— Это сделал ты? — говорю с фальшивым изумлением, подавляя в себе негодование.
— Да, — отвечает он, воодушевленно любуясь своим художеством, — было дело, когда-то давным-давно.
— Признаюсь, я не была готова к такому.
— Тебе не нравится?
— Не знаю. Нравится, наверное…
С минуту мы постояли перед берёзой молча. Черные царапины под холодным светом фонарика выглядят как-то по-особенному трагично.
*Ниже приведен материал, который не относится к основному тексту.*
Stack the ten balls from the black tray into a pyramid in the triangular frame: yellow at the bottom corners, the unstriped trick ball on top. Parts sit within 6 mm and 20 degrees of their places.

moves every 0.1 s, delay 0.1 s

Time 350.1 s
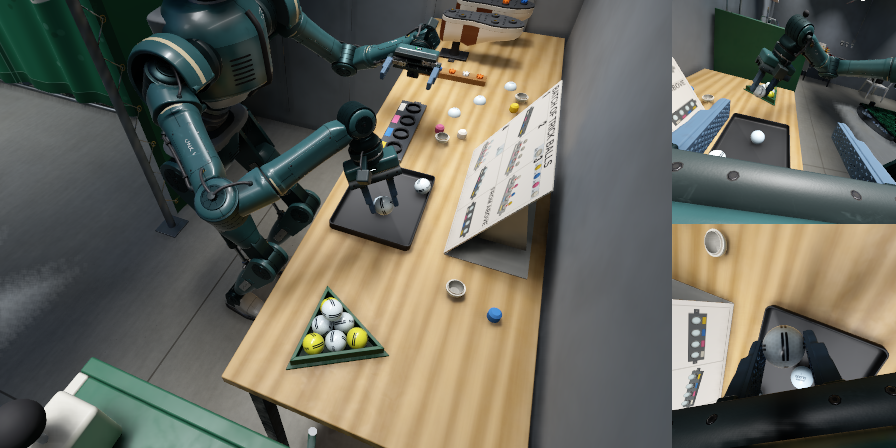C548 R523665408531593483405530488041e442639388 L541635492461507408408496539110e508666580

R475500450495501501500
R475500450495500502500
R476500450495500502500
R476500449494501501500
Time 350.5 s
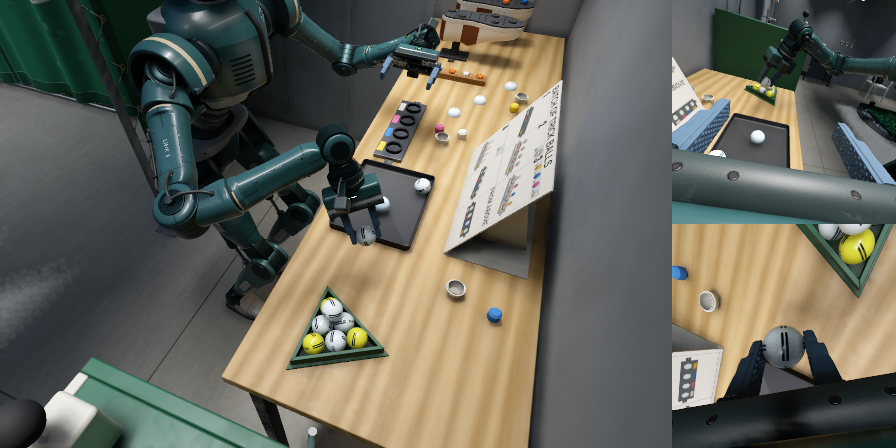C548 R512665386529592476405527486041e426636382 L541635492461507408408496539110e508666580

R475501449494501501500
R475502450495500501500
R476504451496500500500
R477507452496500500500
Жутковатые рубцы вызывают мысли о душевной боли отверженного, его неразделенной любви и рухнувших надеждах. Острым лезвием от Серёжи страдания передались дереву. А привёл он меня сюда в назидание, дескать, смотри, Алёна, что ты натворила.
— Хочешь кушать?
— Что? — вырвалось у меня от столь неожиданного вопроса. Серёжины мысли и поступки такие же прямые, как его кишка, а потому, искать в них скрытый смысл попросту глупо и надписи свои дурацкие он накарябал от безделья, а не от каких-то там высоких-превысоких чувств.
— Ну, ты, может быть, проголодалась, а я даже не спросил, сразу сюда повёл…
— Нет, спасибо.
— Тут неподалеку можно перекусить.
— Нет, не надо. Давай просто прогуляемся.
— Давай, — соглашается он моментально. Голос звучит уверенно, но вспотевшую ладонь Серёжа незаметно вытирает о штанину и протягивает мне. Идём, держась за руки.
— Знаешь, для меня было полной неожиданностью, что ты сегодня позвонила.
— Почему?
— Ты никогда мне раньше не звонила.
— Ты тоже, — упрекаю, едва поспевая за его широкими шагами.
— Мне казалось, тебе нравятся парни постарше.
— Так ты теперь и есть парень постарше.
— Действительно, — усмехнулся Серёжа, — вот время-то летит. Раньше смотришь на кого-нибудь тридцатилетку и думаешь: ого, дядька какой большой, а теперь сам почти что этот дядька. Кого-нибудь из наших видела?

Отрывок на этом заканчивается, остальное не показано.